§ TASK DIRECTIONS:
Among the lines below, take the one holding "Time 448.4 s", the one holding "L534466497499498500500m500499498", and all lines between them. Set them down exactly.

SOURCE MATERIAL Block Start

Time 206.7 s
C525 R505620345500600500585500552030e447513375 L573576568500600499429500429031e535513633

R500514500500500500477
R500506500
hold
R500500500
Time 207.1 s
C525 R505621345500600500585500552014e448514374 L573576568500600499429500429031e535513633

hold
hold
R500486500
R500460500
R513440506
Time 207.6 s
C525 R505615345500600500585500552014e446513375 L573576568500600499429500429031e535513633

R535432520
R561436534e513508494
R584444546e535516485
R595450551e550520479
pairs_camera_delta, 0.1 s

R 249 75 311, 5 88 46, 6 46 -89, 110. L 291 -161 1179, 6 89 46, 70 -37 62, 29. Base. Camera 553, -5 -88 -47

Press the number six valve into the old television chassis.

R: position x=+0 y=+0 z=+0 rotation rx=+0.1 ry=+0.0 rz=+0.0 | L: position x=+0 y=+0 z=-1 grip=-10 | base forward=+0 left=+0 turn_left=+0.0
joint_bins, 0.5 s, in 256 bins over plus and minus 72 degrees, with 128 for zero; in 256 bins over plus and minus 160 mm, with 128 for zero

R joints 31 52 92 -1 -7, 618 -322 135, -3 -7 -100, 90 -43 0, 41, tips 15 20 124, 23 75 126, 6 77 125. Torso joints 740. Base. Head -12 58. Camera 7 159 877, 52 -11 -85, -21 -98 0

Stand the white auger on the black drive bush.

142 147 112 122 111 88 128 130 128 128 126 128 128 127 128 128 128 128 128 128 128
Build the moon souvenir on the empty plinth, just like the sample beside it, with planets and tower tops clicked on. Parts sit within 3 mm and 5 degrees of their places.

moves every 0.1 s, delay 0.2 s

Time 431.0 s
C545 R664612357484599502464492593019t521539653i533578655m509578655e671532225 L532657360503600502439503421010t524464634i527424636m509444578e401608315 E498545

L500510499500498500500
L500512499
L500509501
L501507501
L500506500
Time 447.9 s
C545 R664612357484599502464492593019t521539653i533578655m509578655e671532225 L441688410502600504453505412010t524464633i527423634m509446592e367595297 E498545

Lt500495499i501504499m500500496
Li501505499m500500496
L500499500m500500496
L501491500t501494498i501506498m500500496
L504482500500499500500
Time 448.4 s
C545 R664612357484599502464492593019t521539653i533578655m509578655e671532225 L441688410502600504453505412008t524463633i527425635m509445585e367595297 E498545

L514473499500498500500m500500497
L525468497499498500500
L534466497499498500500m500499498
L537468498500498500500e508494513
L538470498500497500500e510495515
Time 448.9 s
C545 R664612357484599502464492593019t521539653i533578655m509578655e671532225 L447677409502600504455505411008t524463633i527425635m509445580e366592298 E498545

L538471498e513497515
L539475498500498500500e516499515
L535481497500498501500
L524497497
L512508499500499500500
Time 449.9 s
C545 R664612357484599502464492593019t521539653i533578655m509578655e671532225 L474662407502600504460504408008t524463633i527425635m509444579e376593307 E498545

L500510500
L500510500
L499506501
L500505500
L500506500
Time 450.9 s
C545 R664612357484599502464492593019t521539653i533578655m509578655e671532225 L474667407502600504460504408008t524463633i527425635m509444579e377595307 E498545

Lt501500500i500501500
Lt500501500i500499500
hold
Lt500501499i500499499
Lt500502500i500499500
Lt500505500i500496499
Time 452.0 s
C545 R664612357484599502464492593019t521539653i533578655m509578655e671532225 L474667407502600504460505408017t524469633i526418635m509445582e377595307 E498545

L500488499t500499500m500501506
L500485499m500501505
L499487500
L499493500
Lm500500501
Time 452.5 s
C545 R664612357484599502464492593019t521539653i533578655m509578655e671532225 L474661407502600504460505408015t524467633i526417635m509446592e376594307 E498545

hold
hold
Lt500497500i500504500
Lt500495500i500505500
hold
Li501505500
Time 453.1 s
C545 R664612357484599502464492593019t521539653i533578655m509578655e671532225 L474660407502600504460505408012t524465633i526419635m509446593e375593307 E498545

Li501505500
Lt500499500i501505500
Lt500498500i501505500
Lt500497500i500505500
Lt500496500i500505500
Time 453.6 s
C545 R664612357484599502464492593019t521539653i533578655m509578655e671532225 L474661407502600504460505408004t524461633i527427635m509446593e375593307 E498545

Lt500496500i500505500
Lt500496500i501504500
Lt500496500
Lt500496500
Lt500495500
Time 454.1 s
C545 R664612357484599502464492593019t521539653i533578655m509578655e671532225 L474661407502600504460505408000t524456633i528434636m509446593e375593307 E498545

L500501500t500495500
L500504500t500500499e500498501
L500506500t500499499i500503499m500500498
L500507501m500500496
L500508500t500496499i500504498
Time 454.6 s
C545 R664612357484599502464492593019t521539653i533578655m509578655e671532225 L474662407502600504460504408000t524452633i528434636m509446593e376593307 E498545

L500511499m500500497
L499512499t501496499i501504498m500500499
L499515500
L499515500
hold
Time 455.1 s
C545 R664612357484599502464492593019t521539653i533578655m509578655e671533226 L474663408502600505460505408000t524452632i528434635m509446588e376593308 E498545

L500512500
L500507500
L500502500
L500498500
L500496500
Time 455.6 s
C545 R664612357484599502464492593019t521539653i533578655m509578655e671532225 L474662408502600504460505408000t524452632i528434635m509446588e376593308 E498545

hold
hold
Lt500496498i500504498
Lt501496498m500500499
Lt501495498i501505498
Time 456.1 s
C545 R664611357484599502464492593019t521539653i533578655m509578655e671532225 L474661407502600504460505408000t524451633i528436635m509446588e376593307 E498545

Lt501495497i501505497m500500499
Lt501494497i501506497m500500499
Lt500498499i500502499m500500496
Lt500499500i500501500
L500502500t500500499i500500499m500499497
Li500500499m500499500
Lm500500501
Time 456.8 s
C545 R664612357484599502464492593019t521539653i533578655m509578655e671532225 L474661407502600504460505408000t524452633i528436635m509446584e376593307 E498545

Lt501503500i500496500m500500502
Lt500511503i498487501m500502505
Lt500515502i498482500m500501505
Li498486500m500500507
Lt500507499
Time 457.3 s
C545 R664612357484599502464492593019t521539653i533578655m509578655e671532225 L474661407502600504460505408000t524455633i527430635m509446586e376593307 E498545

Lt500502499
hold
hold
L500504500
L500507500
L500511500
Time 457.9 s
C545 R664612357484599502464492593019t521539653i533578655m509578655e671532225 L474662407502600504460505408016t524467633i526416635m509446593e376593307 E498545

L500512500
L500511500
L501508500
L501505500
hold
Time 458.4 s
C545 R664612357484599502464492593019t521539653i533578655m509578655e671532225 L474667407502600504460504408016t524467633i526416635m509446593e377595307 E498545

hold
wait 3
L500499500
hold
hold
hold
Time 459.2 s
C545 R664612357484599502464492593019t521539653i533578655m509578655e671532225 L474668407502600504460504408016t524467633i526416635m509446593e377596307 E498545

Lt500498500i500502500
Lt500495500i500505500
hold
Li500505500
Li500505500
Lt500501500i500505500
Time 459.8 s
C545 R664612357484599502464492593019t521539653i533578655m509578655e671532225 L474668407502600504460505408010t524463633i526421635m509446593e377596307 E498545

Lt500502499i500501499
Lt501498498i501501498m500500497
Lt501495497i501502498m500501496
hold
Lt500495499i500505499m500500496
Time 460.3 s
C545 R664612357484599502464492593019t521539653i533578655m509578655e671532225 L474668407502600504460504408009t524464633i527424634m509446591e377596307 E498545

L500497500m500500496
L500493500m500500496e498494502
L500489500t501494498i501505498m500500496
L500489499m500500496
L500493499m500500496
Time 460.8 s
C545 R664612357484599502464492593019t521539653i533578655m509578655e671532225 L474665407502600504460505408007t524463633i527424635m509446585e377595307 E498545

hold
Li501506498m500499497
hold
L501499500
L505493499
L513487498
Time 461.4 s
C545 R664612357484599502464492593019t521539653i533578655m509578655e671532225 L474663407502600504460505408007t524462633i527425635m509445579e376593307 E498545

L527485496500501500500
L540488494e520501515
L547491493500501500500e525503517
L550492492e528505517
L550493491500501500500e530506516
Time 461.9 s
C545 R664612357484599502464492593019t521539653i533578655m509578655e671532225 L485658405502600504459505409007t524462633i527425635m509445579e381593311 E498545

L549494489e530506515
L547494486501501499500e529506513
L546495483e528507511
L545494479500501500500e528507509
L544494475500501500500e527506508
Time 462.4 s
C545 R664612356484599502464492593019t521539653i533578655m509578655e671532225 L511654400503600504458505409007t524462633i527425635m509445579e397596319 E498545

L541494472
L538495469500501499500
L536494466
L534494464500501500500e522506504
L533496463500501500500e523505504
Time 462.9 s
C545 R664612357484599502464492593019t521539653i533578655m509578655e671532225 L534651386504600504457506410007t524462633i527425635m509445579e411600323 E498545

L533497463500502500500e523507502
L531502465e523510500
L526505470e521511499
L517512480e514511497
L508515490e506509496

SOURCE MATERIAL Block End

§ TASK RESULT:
Time 448.4 s
C545 R664612357484599502464492593019t521539653i533578655m509578655e671532225 L441688410502600504453505412008t524463633i527425635m509445585e367595297 E498545

L514473499500498500500m500500497
L525468497499498500500
L534466497499498500500m500499498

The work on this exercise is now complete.